Tidak ada yang bahagia dengan cinta bisu seperti itu. Indrajit sadar, seperti juga Hestirini barangkali memahami. Mereka telah terjebak dalam cinta diam selama bertahun-tahun.  Kemudian, hati dibiarkan komplang-gersang hanya berhias kenangan dan penyesalan yang memberi luka abadi.

“Benar. Mungkin benar, aku yang kurang peka, seperti selalu ia sebut,” Indrajit berkata pada diri sendiri secara spontan, setelah selesai membaca tulisan-tulisan penuh rintihan itu. Ia berjanji untuk membuat semuanya terang, esok di terang hari.

Buku sudah ingin ditutup, ketika tiba-tiba ada serpihan daun kering menyerosot, jatuh dari lipatan sampul belakang buku. Indrajit membuka lipatan keras yang lengket, direkat oleh getah daun yang sudah sangat kering itu. Ia tidak tahu daun atau bunga, sesungguhnya yang tersimpan dalam lipatan keras misterius itu.

Secara perlahan, dengan penuh kelembutan, ia mengembalikan lipatan keras, dan menyimpan kembali daun kering yang tak bisa ia jawab teka-tekinya. Kemudian, dilatih oleh naluri curiga, Indrajit mencari-cari sesuatu yang lain. Tapi tak ada lagi yang bisa ditelusuri, selain dirinya sendiri yang seolah sudah tidak sabar ingin bertemu Hestirini.

Perlahan, buku yang menyimpan catatan perih hati Hestirini, dibawa ke tempat tidur. Begitu saja, tubuhnya dilempar ke kasur, tapi dengan sangat hati-hati, Indrajit meletakkan buku tua itu, di sisi kepalanya. Tiba-tiba saja, ada keinginan untuk terlelap ditemani buku yang telah membelah-belah perasaannya.

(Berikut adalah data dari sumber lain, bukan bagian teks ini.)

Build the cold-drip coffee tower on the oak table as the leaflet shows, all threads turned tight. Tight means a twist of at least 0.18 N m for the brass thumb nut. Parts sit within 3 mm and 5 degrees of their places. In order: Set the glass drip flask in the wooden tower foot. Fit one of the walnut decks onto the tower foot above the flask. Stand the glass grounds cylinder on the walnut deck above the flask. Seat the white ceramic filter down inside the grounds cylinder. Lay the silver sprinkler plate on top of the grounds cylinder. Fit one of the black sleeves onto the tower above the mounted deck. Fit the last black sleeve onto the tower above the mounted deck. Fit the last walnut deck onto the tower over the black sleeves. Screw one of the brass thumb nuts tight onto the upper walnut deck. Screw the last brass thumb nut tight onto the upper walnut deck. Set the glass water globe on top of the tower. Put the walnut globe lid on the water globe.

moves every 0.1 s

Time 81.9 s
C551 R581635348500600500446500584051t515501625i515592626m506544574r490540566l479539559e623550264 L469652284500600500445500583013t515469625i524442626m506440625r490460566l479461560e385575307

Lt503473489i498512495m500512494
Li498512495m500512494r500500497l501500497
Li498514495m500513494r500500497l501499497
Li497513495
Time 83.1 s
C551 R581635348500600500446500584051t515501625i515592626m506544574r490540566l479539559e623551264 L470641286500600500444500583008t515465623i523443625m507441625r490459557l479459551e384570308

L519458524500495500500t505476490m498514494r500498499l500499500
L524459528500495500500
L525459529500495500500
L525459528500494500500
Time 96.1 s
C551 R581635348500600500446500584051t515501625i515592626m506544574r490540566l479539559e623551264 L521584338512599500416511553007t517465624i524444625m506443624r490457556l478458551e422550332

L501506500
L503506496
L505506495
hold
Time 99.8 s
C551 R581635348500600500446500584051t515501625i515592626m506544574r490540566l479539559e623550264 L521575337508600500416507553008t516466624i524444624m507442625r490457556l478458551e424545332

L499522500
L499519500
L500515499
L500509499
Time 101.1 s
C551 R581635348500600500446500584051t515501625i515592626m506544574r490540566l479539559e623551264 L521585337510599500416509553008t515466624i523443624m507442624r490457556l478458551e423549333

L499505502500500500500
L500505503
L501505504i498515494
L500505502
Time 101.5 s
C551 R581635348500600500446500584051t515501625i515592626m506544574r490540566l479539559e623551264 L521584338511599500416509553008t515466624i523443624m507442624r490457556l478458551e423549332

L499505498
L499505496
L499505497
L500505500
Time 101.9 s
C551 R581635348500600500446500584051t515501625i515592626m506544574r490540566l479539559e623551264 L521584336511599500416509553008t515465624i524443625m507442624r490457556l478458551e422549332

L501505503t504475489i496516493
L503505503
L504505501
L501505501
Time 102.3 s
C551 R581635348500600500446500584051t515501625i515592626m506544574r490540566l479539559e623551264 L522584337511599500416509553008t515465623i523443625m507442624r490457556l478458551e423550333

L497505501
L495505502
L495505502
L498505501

Banyak yang harus ditanya, tentang semua yang ditulis Hestirini. Ia hanya bisa meraba serba sederhana, sedangkan kepastian, harus datang dari wanita yang telah meremas-remas isi hatinya itu. Cinta, ia percaya, selalu mampu mencarikan jalan keluar dari setiap kebuntuan, sepekat apapun jalan buntu itu. (bersambung)

Tinggalkan Balasan

Alamat email Anda tidak akan dipublikasikan. Ruas yang wajib ditandai *

No More Posts Available.

No more pages to load.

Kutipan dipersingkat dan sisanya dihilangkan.